Atomically Precise Metal Clusters in Confined Spaces of Metal–Organic Frameworks

Abstract

Herein, experimental developments in the construction of various well defined small aggregations of metal atoms, close to or within the sub-nanometric regime, so-called metal nanoclusters (MNCs), are summarized. In particular, the discussion is focussed on the use of metal–organic frameworks (MOFs) – an emerging type of porous functional materials capable of acting as vessels or as chemical nanoreactors to template the growth of atomically precise nanoclusters – for application in heterogeneous catalysts, with a particular focus on how the MOFs surface engineering, morphology control, composition manipulation and support effect can tune their nuclearity/size and catalytic performance. Compared to regular nanoparticles, which are somewhat polydisperse, atomically precise nanoclusters are molecularly pure, ultra small nanoparticles (from sub-nanometre to 2 nm) and exhibit strong quantum confinement effects due to ultra small sizes. We will show that, despite the increasing number of reports on MNCs, their crystallographic characterization is still highly challenging.

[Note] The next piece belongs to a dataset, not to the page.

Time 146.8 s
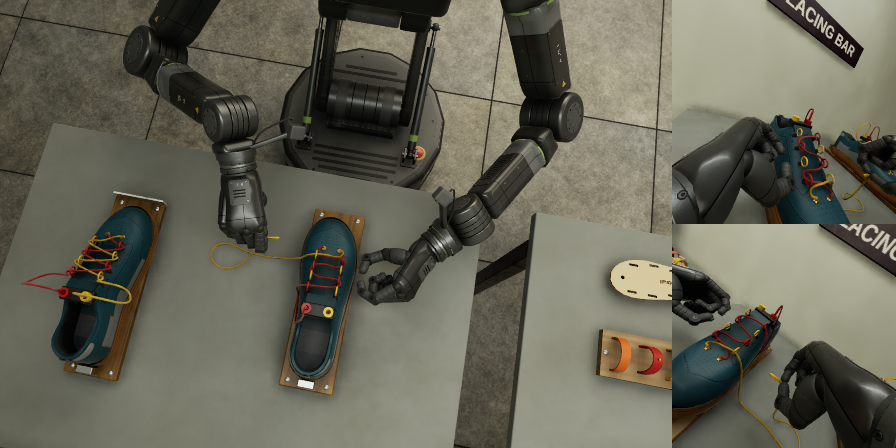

Indeed, cases of crystallographically solved atomic structures – which are of critical importance in order to shed light on supramolecular host–guest interactions – are still scarce. Structural awareness is mandatory to further enhance the efficiency of current heterogeneous catalysts and pave the way for future design of more advanced catalysts with mechanistic understanding of catalytic reactions, especially at the atomic scale.